Sunday, December 14, 2008

Palenque, Mayan ruins number three

Our first night in Palenque we arranged to meet Sarah for dinner in a local restaurant called Las Tinajas, and spent the late afternoon sorting out money and having a drink on the main plaza (which at dusk was invaded by thousands of squawking birds).

The meal in Las Tinajas was probably the best Mexican meal I've ever tasted, and the salsa sauce was one of the tastiest and hottest I've ever tried too. We all ordered local Mexican stuff, and it was all gorgeous.

Next morning, not too early, we got a minibus from just outside our hostel to the ruins of Palenque, only 8kms away. We paid the cheap entrance fee (the cheapest by far of all the Mayan ruins we've visited), and strolled about the site. Again all extremely impressive, and quite different from both Copan and Tikal. The setting here is fantastic, set in dense jungle, and this time we got great views of the resident howler monkeys. The sound these monkeys make really is incredible - I reckon it sounds exactly like nasty zombies in a horror movie or something, all very eerie and not a little disconcerting, and all extremely loud! (In fact, according to Wikipedia '...they are considered the loudest land animal. According to Guinness Book of World Records, it can be heard clearly for 3 miles.')

The weather was back to being spectacular again, and luckily this site isn't so large or spread out. So we took long leisurely rest stops atop temples and palaces, and just took our time ambling about (and eating our packed sandwiches from the top of the Temple of the Cross, the highest structure there, looking out over the ruins and the dense jungle all around us). One small criticism I would have about Palenque though is the number of hawkers allowed to push their wares inside the site itself (at the other Mayan sites the hawkers are all kept outside the gates). They were all over the place, all selling the same stuff, and it seemed a bit of a desecration of the ancient sacred site.

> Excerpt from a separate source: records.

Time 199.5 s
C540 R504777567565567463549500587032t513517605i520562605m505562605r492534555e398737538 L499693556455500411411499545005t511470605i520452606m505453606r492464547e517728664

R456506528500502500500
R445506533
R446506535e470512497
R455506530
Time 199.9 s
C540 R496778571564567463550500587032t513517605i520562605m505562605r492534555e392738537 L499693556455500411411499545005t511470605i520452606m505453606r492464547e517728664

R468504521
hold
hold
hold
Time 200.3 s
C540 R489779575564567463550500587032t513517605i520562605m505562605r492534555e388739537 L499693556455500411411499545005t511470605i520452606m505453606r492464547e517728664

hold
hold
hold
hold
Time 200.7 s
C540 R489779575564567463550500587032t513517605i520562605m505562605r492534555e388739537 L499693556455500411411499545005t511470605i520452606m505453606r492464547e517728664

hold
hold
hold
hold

Anyway, on our way out of the ruins we visited the museum. Everything here was impressive, some of it extremely so, but the highlight by far for me was the amazingly huge and intricately carved stone sarcophagus of one of the greatest Maya rulers. It was beautifully presented I must say and certainly the single most impressive artifact of all the sites we visited.

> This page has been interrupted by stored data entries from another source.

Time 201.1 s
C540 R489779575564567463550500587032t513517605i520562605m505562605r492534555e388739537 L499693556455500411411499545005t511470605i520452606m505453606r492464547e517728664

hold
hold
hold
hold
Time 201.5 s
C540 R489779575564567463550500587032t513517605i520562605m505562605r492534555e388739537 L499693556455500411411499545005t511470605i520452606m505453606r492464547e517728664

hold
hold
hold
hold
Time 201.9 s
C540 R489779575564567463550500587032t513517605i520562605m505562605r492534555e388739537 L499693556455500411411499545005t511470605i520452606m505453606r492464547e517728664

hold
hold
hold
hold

Later that night we meet up with Sarah again, and a Turkish guy who was also on our trip from Tikal, and went for dinner in another guidebook recommended restaurant, La Selva. This time though the food was disappointingly mediocre, so of course the books don't always get it right.

That night we booked our last major bus ride up to the town of Puebla, from where we fly up to Tijuana. The bus was at 7pm though, so the next day we had a nice long lie-in and I spent most of the day using the Internet trying to organise our next major leg of this trip to Asia.